Furthermore, the defendant must confine his complaint to the statute as it applies to him. He cannot become the self-appointed champion of the supposed rights of others. "In all criminal prosecutions accused, to entitle him to raise the question of the constitutionality of a statute or ordinance, must show that his rights are adversely affected by it; and, more particularly, that his rights are thus affected by the particular feature of the statute alleged to be in conflict with the constitution. It is not sufficient that the statute may impair the rights of others." 16 C.J.S. sec. 84, pages 176-177. In the case at bar, the "particular feature of the statute alleged to be in conflict with the constitution" is, according to defendant, a "lack of definiteness". If the defendant is to be harmed by the statute, and thus have standing to attack it on constitutional grounds, it must appear that, but for the failure of the statute to clearly define a standard of conduct, his acts would not have come within its purview. It avails the defendant nothing to suggest that a distorted construction of the statutory language might impair the rights of others. We will decide the cases of the druggist and the numbers writer's wife in the unlikely event that they arise.

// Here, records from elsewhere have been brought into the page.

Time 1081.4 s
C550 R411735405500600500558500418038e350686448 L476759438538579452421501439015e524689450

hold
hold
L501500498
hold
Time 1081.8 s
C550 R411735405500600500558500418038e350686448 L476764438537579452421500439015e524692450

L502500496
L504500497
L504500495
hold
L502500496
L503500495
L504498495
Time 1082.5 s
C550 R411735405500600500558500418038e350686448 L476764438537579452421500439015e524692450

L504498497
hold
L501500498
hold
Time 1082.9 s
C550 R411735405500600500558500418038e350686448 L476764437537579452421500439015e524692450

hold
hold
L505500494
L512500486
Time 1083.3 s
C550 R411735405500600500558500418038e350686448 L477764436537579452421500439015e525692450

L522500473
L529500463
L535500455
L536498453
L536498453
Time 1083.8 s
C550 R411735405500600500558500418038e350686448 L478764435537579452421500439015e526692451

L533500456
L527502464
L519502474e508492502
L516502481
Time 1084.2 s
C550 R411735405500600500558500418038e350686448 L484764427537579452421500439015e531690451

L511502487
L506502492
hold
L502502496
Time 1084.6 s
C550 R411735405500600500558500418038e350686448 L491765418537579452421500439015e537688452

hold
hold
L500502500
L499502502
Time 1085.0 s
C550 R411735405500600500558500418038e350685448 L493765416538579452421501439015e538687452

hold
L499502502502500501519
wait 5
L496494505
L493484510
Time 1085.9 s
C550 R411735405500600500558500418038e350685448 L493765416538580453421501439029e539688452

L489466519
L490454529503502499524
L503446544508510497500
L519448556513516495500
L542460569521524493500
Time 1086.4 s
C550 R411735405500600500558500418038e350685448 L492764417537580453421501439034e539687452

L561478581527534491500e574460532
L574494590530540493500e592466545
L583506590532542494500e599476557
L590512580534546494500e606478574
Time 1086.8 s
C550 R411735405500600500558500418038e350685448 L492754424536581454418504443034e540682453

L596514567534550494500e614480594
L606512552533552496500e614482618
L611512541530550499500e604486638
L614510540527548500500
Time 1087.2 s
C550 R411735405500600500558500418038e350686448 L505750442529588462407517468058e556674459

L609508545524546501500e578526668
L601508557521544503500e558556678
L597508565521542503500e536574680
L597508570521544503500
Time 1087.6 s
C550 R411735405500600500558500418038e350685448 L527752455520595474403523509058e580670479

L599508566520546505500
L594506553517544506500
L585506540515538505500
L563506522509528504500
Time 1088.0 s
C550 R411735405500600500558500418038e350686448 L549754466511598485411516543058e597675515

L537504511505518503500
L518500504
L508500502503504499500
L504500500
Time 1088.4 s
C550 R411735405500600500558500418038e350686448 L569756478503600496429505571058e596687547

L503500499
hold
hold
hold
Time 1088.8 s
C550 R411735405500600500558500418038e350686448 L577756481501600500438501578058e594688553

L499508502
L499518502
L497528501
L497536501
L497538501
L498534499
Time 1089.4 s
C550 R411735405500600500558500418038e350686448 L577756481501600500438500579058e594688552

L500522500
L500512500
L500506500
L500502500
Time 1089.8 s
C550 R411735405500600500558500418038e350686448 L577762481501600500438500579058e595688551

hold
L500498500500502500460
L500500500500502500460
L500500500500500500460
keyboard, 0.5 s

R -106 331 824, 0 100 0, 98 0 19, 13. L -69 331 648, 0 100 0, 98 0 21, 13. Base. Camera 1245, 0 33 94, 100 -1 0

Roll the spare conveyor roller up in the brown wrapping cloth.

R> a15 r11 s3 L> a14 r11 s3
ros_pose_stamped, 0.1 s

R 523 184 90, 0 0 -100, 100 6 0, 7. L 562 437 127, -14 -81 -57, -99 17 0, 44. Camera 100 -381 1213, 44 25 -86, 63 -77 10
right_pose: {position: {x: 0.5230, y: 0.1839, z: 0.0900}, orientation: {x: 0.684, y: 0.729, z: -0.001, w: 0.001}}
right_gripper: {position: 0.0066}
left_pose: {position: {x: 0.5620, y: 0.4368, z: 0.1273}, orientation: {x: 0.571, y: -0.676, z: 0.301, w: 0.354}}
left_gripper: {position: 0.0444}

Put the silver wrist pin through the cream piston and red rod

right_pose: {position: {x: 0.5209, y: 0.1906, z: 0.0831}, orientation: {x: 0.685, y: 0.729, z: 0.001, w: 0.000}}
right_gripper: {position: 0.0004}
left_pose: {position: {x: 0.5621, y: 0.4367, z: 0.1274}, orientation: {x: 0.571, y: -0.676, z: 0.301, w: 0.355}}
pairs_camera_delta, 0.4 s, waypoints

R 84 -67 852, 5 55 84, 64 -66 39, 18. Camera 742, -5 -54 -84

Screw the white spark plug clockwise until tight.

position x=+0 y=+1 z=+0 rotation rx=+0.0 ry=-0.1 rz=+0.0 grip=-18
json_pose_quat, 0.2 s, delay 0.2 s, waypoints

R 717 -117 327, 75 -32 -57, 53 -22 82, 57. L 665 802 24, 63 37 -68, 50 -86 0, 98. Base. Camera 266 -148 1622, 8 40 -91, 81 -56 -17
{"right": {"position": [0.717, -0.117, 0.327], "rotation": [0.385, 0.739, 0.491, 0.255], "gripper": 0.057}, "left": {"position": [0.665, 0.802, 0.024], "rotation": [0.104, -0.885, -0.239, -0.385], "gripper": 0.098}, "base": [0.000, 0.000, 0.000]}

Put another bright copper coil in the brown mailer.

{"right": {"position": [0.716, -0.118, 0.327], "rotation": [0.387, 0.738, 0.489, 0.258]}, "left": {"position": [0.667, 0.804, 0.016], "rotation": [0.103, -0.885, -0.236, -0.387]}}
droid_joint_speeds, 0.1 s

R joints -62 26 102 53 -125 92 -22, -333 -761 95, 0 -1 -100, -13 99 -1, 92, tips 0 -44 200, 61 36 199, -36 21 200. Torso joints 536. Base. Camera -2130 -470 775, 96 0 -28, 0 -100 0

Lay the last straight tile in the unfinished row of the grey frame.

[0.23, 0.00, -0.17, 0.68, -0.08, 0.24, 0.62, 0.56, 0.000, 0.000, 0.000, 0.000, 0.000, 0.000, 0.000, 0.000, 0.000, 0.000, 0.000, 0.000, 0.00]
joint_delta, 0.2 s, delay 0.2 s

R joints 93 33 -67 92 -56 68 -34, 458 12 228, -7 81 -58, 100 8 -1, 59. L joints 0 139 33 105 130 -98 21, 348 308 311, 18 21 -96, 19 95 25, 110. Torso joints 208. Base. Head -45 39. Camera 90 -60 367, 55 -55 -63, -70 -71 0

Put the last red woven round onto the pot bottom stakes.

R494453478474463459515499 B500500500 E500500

"In 12 Am. Jur., Constitutional Law, ยง 585, the universally accepted rule is thus stated: 'It is a general principle of statutory law that a statute must be definite to be valid. A statute which either forbids or requires the doing of an act in terms so vague that men of common intelligence must necessarily guess at its meaning and differ as to its application violates the first essential of due process of law. On the other hand, where the words assailed, taken in connection with the context, are commonly understood, their use

[ 177 Pa. Super. Page 294]

    does not render a statute invalid.'" Commonwealth v. Klick, 164 Pa. Superior Ct. 449, 453, supra.

No person "of common intelligence must necessarily guess" that a numbers writer is "concerned in the management, conducting or carrying on" a lottery.

The defendant by the use of definitions of or synonyms for "concern" which produce absurd results has attempted to establish that the language employed in section 601 is vague and indefinite. Very few words the legislature could have chosen would not lend themselves to this approach. It is crystal clear, however, that the legislature used "concerned in" to mean "being substantially engaged in or taking part in" (Black's Law Dictionary, Third Edition) and so any person of common intelligence would have understood it.


Judgment of sentence is affirmed, and it is ordered that the appellant appear in the court below at such time as he may be there called, and that he be by that court committed until he has complied with his sentence, or any part of it which had not been performed at the time the appeal was made a supersedeas.